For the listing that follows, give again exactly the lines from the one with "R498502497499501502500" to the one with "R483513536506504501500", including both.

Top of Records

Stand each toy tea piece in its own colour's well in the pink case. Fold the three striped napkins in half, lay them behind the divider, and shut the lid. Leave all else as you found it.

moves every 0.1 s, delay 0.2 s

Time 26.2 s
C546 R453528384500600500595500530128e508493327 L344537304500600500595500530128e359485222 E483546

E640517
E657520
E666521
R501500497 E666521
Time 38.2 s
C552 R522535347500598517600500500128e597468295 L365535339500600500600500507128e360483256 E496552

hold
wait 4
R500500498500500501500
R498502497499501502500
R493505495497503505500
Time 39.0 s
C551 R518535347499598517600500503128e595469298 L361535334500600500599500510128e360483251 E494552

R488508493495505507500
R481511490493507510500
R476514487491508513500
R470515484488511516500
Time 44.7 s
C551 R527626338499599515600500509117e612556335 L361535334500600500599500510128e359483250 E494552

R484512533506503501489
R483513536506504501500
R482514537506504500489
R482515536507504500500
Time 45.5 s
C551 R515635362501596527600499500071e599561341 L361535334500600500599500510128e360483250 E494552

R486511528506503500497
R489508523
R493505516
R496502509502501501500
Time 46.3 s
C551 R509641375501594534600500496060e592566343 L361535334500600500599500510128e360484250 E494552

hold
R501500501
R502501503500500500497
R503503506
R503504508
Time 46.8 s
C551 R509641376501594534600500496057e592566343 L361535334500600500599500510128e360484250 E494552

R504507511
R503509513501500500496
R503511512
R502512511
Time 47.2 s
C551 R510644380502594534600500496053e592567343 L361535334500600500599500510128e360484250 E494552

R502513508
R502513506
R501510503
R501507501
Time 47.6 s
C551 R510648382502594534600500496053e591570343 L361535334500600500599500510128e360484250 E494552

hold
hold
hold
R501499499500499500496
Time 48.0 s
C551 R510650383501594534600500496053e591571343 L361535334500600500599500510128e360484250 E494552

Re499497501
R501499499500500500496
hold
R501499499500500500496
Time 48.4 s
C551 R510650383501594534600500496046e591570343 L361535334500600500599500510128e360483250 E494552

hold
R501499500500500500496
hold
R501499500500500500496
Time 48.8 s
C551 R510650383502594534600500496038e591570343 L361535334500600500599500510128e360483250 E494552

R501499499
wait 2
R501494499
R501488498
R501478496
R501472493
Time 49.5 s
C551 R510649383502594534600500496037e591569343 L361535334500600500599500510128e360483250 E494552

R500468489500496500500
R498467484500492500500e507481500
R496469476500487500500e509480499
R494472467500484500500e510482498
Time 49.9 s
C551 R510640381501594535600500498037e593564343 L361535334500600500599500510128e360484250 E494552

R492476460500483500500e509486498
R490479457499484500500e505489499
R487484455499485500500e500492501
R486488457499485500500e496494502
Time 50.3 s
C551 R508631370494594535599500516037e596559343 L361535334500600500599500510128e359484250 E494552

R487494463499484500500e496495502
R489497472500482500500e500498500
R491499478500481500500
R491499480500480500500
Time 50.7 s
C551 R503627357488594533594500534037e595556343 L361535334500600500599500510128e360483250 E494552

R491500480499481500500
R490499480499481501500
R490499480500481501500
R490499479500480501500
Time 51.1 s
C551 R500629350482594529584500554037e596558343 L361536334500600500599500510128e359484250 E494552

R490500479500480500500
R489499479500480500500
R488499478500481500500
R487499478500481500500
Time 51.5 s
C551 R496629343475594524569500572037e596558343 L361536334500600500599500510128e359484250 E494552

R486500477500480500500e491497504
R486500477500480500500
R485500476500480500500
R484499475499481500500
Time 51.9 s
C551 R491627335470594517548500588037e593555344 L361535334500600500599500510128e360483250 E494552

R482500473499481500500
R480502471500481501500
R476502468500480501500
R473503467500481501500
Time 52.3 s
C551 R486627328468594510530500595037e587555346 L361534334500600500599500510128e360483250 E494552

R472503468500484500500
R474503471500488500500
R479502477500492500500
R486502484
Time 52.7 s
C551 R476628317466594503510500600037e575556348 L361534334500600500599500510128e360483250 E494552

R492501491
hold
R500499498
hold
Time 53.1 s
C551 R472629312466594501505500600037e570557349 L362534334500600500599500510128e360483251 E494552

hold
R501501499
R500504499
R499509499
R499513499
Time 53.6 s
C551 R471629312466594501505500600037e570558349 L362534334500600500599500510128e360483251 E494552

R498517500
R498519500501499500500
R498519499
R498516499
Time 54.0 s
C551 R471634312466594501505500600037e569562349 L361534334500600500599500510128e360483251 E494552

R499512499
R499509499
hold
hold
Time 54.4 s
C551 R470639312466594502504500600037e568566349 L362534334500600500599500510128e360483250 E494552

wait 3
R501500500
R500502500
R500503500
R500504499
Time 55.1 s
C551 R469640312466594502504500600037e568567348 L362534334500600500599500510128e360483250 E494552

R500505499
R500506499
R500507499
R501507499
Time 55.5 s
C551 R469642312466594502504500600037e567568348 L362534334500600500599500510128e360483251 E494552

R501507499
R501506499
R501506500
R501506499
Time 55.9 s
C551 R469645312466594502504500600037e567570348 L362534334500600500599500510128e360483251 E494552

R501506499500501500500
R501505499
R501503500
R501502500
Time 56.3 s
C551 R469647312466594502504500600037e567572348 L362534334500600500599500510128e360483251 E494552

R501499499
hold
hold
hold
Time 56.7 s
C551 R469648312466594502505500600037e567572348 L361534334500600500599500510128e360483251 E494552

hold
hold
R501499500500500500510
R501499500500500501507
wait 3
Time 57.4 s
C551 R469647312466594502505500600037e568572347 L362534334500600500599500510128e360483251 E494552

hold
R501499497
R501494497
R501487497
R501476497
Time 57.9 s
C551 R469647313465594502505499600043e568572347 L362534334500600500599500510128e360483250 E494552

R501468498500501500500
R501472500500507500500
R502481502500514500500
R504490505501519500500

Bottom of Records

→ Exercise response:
R498502497499501502500
R493505495497503505500
Time 39.0 s
C551 R518535347499598517600500503128e595469298 L361535334500600500599500510128e360483251 E494552

R488508493495505507500
R481511490493507510500
R476514487491508513500
R470515484488511516500
Time 44.7 s
C551 R527626338499599515600500509117e612556335 L361535334500600500599500510128e359483250 E494552

R484512533506503501489
R483513536506504501500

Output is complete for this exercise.